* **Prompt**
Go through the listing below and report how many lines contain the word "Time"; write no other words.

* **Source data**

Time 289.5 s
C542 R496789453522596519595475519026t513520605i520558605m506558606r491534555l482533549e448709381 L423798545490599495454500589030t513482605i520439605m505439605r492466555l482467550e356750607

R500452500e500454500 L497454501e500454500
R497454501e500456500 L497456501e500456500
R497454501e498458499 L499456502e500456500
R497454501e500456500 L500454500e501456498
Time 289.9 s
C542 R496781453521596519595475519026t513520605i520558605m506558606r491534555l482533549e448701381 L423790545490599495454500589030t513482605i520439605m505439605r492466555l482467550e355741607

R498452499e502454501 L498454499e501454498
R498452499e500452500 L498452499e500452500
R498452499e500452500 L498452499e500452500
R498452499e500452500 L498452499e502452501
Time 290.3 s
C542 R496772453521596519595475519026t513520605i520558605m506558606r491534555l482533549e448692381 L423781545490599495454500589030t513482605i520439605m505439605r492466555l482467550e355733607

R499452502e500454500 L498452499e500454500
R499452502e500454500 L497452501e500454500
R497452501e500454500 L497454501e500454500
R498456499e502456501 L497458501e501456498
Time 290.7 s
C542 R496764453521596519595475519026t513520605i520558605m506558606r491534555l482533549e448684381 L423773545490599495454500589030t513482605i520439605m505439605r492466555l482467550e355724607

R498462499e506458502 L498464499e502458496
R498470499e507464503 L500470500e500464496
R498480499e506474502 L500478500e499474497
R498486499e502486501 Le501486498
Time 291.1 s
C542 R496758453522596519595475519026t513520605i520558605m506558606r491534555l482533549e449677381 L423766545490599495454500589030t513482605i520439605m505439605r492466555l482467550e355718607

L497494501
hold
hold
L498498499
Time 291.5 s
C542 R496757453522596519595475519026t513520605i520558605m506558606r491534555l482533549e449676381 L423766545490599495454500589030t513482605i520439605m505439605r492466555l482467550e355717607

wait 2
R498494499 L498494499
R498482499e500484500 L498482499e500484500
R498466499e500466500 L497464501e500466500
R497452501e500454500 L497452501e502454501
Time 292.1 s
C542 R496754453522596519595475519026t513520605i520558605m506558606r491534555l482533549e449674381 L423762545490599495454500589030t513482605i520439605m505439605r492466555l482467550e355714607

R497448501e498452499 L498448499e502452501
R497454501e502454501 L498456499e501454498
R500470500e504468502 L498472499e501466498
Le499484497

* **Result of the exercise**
7